Your provider will closely check your blood counts through routine lab work when you’re taking Zejula (niraparib). This can be as frequent as weekly lab checks the first month after starting. Let your provider know as soon as possible if you experience extreme tiredness, rapid breathing, fevers, chills, or bleeding and bruising that doesn’t stop or go away.
Zejula (niraparib) can raise your blood pressure. In rare cases, this can be serious enough to need immediate medical attention. It’s important to check your blood pressure often while taking Zejula (niraparib), especially when first starting treatment. Ask your provider how often you should be checking your blood pressure at home. You might need to monitor more closely if you have existing heart problems, such as coronary artery disease or arrhythmias. Let your provider know if you experience irregular heartbeat, severe headaches, fatigue, or dizziness.
Rare cases of a brain condition called posterior reversible encephalopathy syndrome (PRES) have happened with people taking Zejula (niraparib). Get medical help right away if you experience sudden severe headaches, sudden confusion, sudden vision loss or other vision changes, or seizures. You’ll have to stop the medication right away if you have PRES.
Because this medication causes DNA damage, Zejula (niraparib) can harm an unborn baby. If you are able to have children, use birth control during treatment with Zejula (niraparib) to prevent pregnancy. After the end of treatment, continue to use birth control for at least another 6 months. Let your provider know right away if you or your partner becomes pregnant during this time.

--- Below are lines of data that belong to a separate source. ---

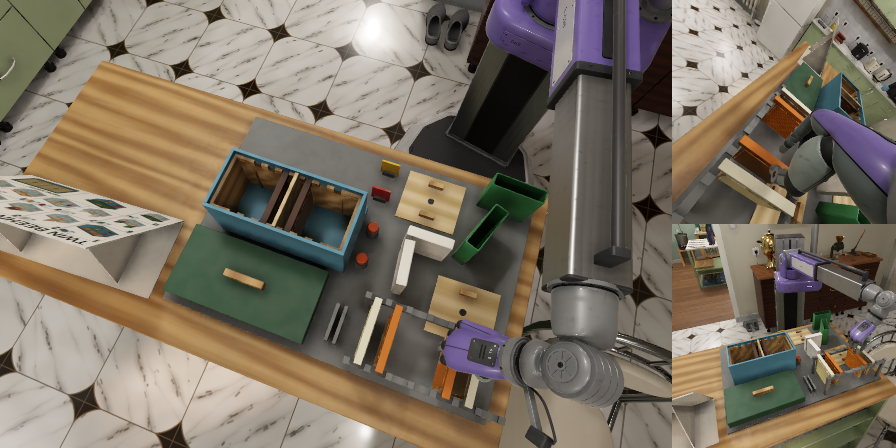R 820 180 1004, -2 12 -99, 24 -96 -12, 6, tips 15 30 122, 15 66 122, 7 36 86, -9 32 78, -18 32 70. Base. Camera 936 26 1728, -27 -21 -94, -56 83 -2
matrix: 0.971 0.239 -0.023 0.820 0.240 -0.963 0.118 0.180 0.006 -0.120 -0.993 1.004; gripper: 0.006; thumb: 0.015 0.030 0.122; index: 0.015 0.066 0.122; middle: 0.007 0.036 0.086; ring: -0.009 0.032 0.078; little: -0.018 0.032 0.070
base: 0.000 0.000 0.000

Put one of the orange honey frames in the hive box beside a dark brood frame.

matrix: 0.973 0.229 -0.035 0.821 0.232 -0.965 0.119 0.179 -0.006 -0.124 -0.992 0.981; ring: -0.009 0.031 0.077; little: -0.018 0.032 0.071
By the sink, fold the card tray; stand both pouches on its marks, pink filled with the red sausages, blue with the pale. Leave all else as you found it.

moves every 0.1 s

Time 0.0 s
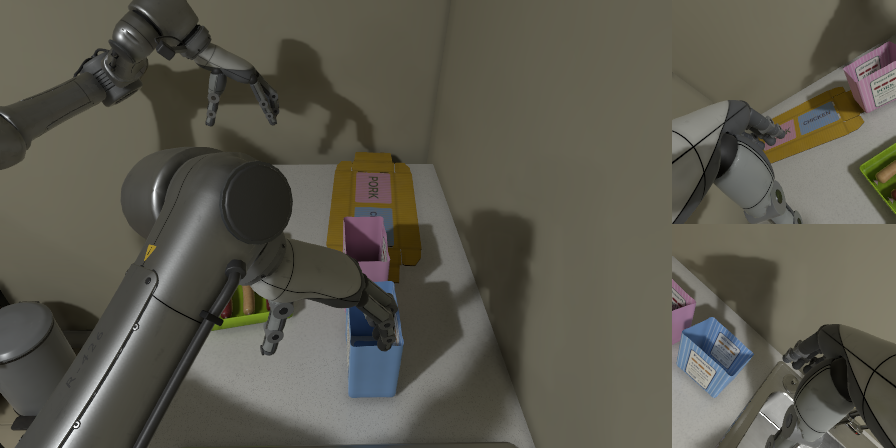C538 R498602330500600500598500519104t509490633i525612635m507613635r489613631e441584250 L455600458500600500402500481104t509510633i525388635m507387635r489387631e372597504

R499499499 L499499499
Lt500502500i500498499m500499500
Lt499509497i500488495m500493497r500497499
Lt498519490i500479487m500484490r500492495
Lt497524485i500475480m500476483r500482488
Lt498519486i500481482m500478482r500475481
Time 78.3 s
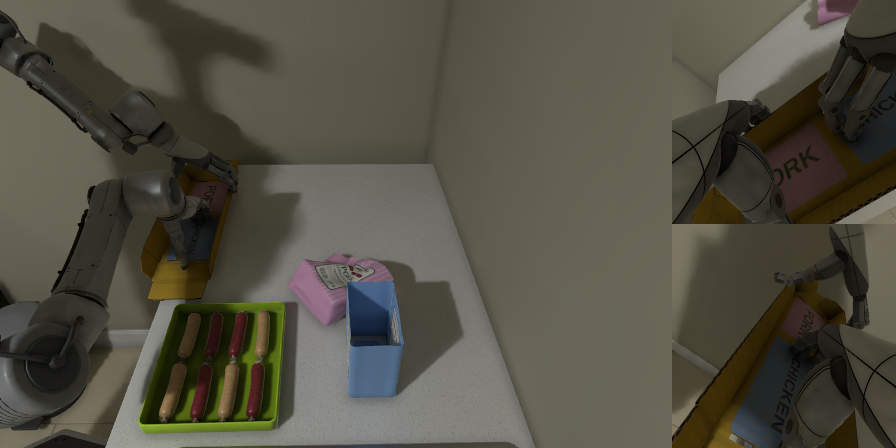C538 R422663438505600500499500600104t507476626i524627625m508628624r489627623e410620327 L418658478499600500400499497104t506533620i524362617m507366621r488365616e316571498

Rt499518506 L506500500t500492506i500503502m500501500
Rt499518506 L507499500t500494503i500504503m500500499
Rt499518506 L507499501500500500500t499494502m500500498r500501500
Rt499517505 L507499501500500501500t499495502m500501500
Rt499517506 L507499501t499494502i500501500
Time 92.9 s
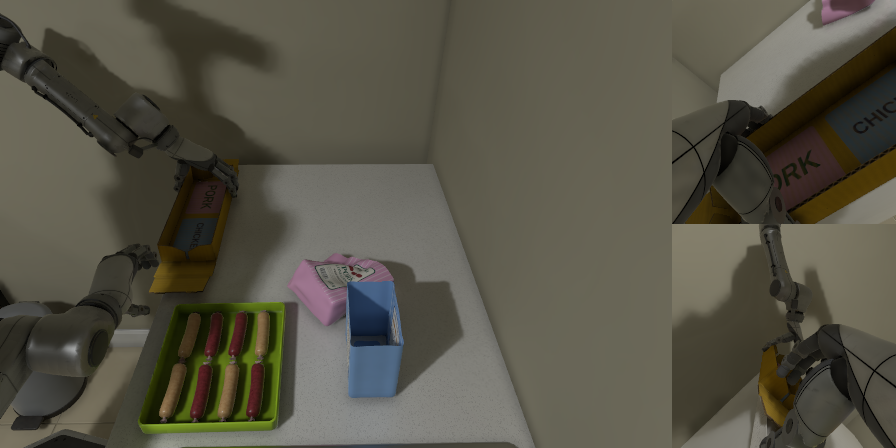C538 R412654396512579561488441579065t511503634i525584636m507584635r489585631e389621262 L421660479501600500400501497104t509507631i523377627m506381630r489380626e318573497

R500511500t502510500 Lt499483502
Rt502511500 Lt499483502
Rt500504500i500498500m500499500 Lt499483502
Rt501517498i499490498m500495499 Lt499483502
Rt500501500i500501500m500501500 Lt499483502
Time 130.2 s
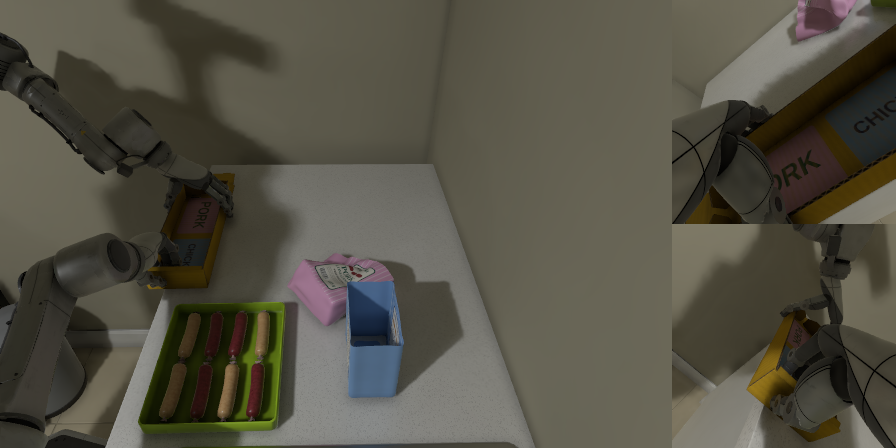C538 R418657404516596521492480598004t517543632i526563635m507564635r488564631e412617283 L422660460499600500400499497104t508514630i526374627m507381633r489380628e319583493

| Dosage | Quantity | Price as low as | Price per unit |
|---|---|---|---|
| 100mg | 30 tablets | $18,671.29 | $622.38 |
| 200mg | 30 tablets | $18,671.29 | $622.38 |
| 300mg | 30 tablets | $18,671.29 | $622.38 |
Maintenance treatment for advanced ovarian cancer:
Maintenance treatment for recurrent ovarian cancer with BRCA mutations: The typical dose is 300 mg by mouth once a day.
Your dose might be different if you have liver problems or experience side effects from the medication.